Una vita a foglietti

Pensieri di mamma

maniUn giorno come tanti può cambiare. È sera, stai pensando di andare a casa, cena, soliti mestieri arretrati, e invece l’imprevisto. Arrivi con il tuo look metropolitano, cappellino alla maschiaccio, jeans che sembrano cadere a pezzi, ma “alla moda” e ridi. Ridi tanto, sai di essere riuscita a farci una grande, grandissima sorpresa. Cinque lunghi mesi di foto, messaggini, momenti duri ed altri belli, ma sempre lontane ed ora eccoti qui. Resto ferma, appoggiata alla porta, ti guardo e non realizzo tutto quello che significa. Baci e abbracci con tutti, tutti così allibiti. Poi ti stringo anch’io e ci sei veramente. Ed era venerdì…

Oggi è già mercoledì, ci siamo abbracciate di nuovo, ma questa volta con meno sorrisi, la tua “holiday” è già finita. I giorni passati ti sono serviti per salutare, rivedere, incontrare quante più persone possibili. I tuoi amici, i parenti e mi sono accorta che di questo poco tempo, pochissimo ne è rimasto per noi.

Eppure ci sono cose che ci siamo regalate lo stesso, che mi sono regalata. Mentre tu non lo sapevi, mentre non te accorgevi, ma forse speravi. Tarda notte, ti intrufoli nel letto e io ti aspettavo. Sei congelata, dici sempre che fa freddo in casa, anche se esci senza giubbino, ma questa è un’altra cosa. Ti prendo le mani, te le scaldo, ti stropiccio un po’ e ti tengo abbracciata.

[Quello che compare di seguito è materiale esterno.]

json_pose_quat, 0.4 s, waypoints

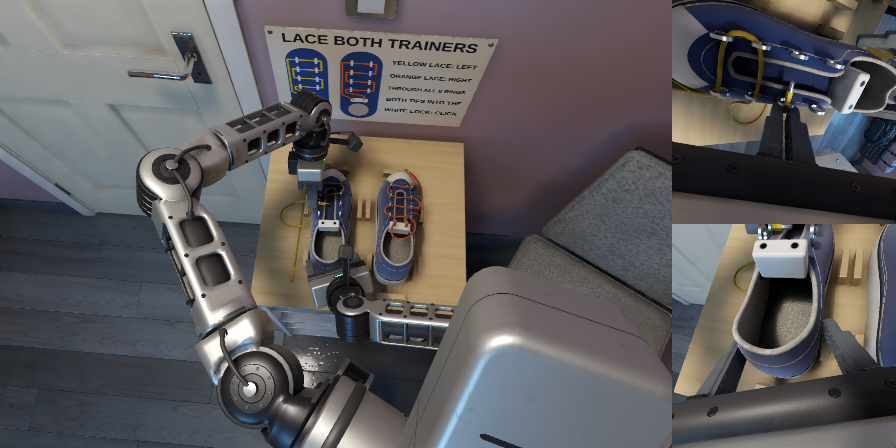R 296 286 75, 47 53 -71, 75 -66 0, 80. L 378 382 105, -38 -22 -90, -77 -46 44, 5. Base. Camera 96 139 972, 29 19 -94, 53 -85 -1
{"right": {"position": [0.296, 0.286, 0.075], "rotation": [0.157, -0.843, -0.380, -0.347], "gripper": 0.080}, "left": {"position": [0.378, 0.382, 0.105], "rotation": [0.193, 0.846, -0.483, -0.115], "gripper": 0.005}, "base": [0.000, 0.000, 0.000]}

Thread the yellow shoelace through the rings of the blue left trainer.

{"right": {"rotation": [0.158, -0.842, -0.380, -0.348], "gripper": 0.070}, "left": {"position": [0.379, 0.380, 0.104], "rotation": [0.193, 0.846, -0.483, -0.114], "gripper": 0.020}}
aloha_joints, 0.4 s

La sveglia suonerà presto, mancano solo poche ore e tu crolli subito. Mi sveglio ancora prima del tempo. Ti guardo mentre dormi con il faccino da “miciolla”: ti accarezzo tante volte, come non facevo da tempo, ma come ho fatto per tanto tempo. I capelli morbidi, lunghi come piacciono a te. Penso a quanto mi è dispiaciuto vederti così poco, ma poi mi consolo. Questo è il mio tempo con te adesso. Una mamma si prende gli attimi privati, quelli che non possono essere di nessun altro. Non è questione di quanto, è questione di come. Mi alzo, la sveglia non è ancora pronta, io sì. Comincio presto questo giorno che ti porterà di nuovo via, a conferma di qualcosa che è accaduto ormai da tanto e che non cambierà: hai la tua vita. Quando ti alzi credi che io sia arrabbiata, ma non è così. Solo mi manca il tempo di dirti ciò che penso, il treno non me lo concede, non avrebbe un occhio di riguardo per i miei pensieri.

Così ti accompagno in giro per casa, raccolta di ultime cose, valigia, documenti e sei di nuovo fuori dalla porta. Non esco fuori a guardarti, so che tu non ti sei girata a guardare ne sono certa. Non ci parleremo prima che tu abbia letto queste parole e mentre riderai commossa, come sto facendo io, ci saremo dette tutto quello che il tempo non ci ha permesso di sottolineare, ma che noi sappiamo perfettamente riconoscere. Lontane, vicine, non importa come, la cosa che è certa è che siamo sempre insieme.

Buon viaggio mia piccola grande donna metropolitana.